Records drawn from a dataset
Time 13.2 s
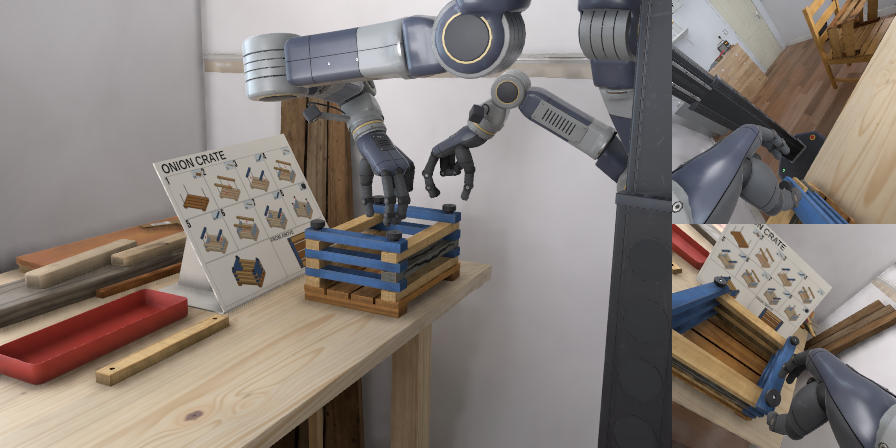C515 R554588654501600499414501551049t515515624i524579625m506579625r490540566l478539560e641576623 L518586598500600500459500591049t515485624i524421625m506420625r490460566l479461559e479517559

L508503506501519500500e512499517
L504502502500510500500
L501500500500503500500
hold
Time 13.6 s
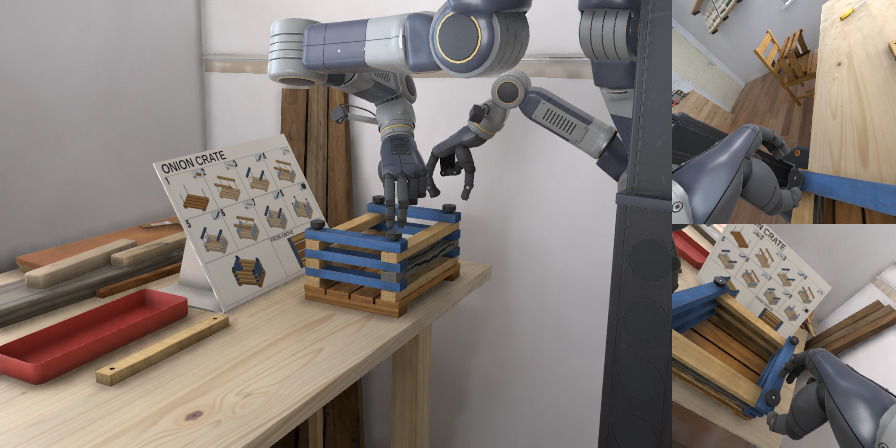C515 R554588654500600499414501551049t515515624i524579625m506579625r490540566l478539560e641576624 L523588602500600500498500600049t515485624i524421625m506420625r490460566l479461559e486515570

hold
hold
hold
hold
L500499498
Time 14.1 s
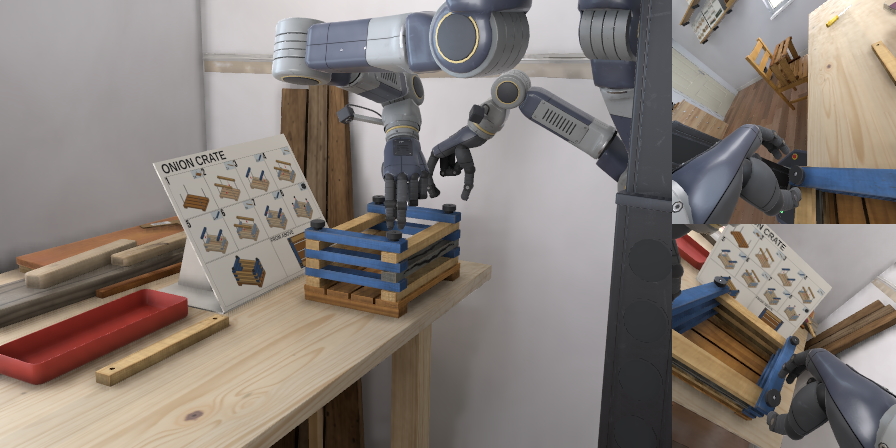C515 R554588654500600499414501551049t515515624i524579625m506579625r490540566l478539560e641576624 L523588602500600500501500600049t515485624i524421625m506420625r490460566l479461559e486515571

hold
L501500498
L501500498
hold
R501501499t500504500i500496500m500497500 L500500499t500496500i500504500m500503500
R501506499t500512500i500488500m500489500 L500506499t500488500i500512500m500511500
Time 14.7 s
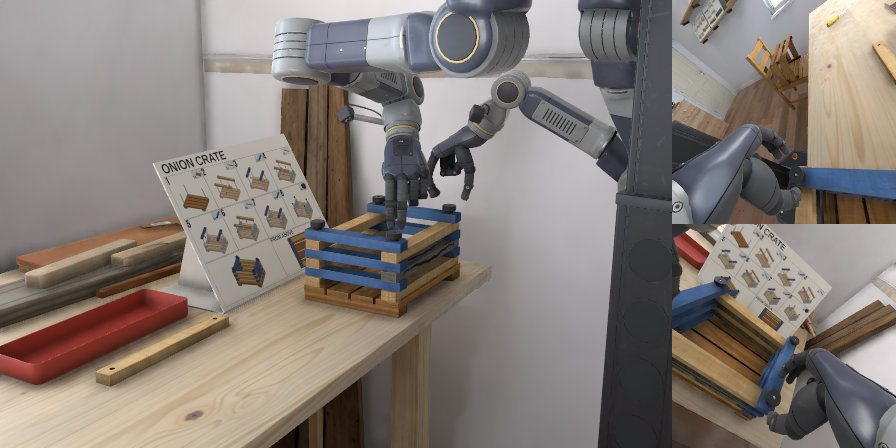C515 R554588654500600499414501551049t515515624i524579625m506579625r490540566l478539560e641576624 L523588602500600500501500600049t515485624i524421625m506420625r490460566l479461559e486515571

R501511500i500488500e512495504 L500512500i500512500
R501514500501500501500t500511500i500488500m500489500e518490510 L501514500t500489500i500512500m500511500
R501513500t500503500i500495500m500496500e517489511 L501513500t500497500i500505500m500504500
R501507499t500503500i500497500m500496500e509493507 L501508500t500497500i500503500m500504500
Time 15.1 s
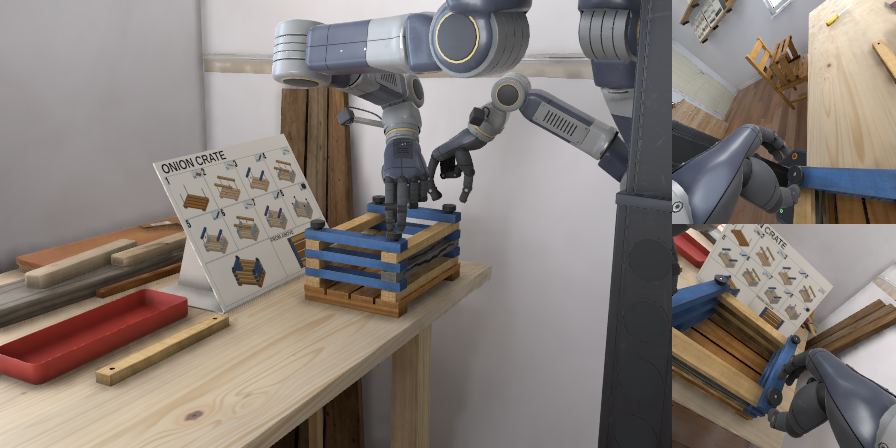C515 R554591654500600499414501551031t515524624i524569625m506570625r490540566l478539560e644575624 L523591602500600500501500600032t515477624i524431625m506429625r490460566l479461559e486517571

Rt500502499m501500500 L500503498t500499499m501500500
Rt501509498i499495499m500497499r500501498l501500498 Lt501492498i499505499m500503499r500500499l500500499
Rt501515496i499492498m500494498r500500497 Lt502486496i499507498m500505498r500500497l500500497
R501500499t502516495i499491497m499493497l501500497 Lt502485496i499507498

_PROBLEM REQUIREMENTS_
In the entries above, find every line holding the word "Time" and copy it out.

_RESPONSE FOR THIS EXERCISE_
Time 13.2 s
Time 13.6 s
Time 14.1 s
Time 14.7 s
Time 15.1 s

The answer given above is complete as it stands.